Today I’ve done a visit to one of the biggest, walled gardens alternative grids based on Opensimulator backed up by a corporation in the back ground named „Avination.“ Registration went flawless, logged in with Imprudence, all seems to be working well or at least well enough at first glance.

No unexpected behaviour, user concurrency seems at peaks around 200, around 1.000 regions are at the grid there and there’s the usual stuff around: brands we all know from over Second Life (like Nikita Fride, De Designs and so on) have their branches there, there’s an own currency you can buy stuff, regions are much, much cheaper than in Second Life (60 US$ for a full prim sim) and so on and on. The average in world price for stuff from the designers though is around the same level as in Second Life. Sits like a duck, sounds like a duck, walks like a duck.
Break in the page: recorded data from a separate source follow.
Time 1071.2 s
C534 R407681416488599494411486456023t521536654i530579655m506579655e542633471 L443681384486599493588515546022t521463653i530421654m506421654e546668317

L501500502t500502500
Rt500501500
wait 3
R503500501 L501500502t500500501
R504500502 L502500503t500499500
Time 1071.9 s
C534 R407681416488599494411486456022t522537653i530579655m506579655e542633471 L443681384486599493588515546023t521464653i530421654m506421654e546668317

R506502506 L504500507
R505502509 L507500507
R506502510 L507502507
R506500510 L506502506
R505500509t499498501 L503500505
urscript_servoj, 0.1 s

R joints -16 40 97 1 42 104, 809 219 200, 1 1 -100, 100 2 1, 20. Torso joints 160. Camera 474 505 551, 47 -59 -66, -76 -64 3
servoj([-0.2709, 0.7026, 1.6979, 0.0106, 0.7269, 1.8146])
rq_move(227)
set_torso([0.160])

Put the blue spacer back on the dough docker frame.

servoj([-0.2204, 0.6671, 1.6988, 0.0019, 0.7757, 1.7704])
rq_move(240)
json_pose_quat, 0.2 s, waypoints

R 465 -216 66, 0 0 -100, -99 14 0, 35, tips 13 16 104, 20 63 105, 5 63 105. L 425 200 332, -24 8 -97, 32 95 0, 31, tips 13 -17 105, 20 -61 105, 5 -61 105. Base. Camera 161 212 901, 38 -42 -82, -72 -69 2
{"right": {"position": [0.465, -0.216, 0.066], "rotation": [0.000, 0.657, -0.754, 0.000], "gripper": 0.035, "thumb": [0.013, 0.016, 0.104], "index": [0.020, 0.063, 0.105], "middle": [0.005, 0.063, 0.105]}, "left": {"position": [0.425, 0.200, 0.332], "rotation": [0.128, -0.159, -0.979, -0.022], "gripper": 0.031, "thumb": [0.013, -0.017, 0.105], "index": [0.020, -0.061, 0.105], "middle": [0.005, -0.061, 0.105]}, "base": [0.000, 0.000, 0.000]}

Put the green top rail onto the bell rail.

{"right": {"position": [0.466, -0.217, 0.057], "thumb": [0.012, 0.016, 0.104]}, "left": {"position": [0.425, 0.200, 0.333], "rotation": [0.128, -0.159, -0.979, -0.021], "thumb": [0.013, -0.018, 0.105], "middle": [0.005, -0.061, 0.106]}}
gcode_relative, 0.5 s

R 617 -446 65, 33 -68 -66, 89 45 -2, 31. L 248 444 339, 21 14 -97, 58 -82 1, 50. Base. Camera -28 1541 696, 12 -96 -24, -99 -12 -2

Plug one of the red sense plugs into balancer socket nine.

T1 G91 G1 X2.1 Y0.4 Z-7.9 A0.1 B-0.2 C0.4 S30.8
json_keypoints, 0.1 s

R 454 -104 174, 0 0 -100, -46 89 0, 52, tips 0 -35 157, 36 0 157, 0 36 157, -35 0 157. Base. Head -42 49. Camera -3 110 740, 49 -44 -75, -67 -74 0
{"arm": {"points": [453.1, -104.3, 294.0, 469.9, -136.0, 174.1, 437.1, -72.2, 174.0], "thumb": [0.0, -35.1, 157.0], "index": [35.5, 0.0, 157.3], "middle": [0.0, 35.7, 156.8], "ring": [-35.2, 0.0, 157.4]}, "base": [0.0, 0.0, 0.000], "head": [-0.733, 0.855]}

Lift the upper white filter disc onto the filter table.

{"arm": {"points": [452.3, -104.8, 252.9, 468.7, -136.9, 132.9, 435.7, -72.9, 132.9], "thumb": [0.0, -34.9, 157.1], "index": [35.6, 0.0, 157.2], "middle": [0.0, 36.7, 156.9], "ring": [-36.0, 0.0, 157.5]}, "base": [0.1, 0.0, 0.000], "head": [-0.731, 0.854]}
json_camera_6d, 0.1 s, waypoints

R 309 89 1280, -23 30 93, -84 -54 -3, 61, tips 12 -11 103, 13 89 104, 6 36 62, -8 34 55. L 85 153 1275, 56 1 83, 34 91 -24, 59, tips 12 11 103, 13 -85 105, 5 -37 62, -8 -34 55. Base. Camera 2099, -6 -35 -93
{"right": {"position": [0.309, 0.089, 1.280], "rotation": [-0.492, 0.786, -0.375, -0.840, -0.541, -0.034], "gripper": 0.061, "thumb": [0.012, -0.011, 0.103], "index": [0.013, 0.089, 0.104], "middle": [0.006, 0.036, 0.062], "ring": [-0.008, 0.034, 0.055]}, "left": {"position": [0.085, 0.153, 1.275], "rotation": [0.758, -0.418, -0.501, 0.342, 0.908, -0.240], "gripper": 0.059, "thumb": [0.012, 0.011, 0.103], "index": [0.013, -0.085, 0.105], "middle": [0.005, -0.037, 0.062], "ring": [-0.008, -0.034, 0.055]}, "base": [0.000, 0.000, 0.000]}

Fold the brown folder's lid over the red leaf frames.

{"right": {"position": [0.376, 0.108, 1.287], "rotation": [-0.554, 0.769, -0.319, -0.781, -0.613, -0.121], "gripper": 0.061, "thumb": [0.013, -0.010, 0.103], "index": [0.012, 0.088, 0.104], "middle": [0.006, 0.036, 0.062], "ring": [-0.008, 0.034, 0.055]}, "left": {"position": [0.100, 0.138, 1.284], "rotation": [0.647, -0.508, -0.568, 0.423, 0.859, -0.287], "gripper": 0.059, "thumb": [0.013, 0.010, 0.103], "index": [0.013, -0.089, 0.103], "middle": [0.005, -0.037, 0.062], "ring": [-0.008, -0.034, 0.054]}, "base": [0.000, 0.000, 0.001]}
It felt so much like a copycat of Second Life, that it hurts and gives me some reasons to doubt. Is just copying almost the whole business model of Linden Lab with just „being cheaper“ printed on it enough for the future? My personal guess is quite simple: no, it is not

Let’s face the truth: Opensimulator has yet to prove it can deliver the concurrency levels of Second Life in its early days, I mean come on, around 200 Avatars currency peak is nothing compared to around 60000 in Second Life. Yes, Avination is lightning fast at the moment, but so was Second Life too way back then. The problem is not being fast alone, but how capable the underlying technology is in terms of upscaling. Avination – it if gets really successful on its own – has yet to face the problems Second Life already faced and has managed to resolve. That’s one point.

The other point is, quite simple, this one: why should I move to a much smaller grid and pay for the stuff I already got in Second Life – once again? Just because some people are overhyping it right now to make some business there? Why should I move to a grid, which competes with Second Life but in terms of service (like Physics, reliability of the underlying architecture and so on) is less advanced than Second Life? As much as I am always complaining sometimes about Second Life, I am not ready yet to do that, because AVN is way too similar for me and there’s no real need, reason to go there anyway, because Second Life is still leading the field, believe it or not. Stuff like the Hypergrid which adds to the uniqueness and I personally think about as the future of Opensimulator is disabled in Avination until now, and why should I spend my hard earned money into another dead end, when I am able to still have enough fun in the old dead end? That’s why.

So either they are going to develop sooner or later their own type of business model, uniqueness, whatever – or they are going to be gone after the people start to begin thinking again and their hype is over.

4 Gedanke zu “The Avination Bubble”
  1. i’m thinkin you didn’t check them out long enough. there are a ton of diff from sl. especially in the way you’re able to build mega prims, gamble, restart regions from site, no freebie malls to kill businesses, community atmosphere and so on.

  2. Minx :

    i’m thinkin you didn’t check them out long enough. there are a ton of diff from sl. especially in the way you’re able to build mega prims, gamble, restart regions from site, no freebie malls to kill businesses, community atmosphere and so on.

    Oh I am quite sure I checked it out long enough. Many think this might be or even is the next bing thing, I am afraid to say it is – not. It may be another, nice big Open Simulator based grid, but that’s it.

    Freebies? Well, if you really think that freebies are killing business you got the wrong idea about them. Freebies are primarily promotion for their makers. If freebies are really killing business (noooo waaay!) then the business is simply not good enough – period.

    Gamble? Sure… it is there at the moment, but who knows what there is in the future. And all so other stuff is really nice to have, but where’s the meat? What’s the reason someone really should come over from Second Life to there aside the cheaper tier for a region? For some that’s enough in the long term, for me it is not. I am that simple.

  3. I am simple, too. I’d like to own a sim without sending myself bankrupt.

    These virtual worlds are a fun hobby for me, and I’m a social person. The only people who own sims are people working their hinies off with a business or two, or doing rental property. I don’t want to do that. I want to have fun and decorate my own sim.

    It depends on what you want. You can bad-mouth it one way or the other, but some are going to find Avination appealing, while others are going to want to stick with Second Life.

    Decide for yourself why you are even in a metaverse. The decision gets easier after that.

    1. Right, I am looking forward to Hypergrid v. 2.0 – if my information is correct, Avination is considering tearing down their walls when it became stable. But this is still something bound to happen in a few months at beast.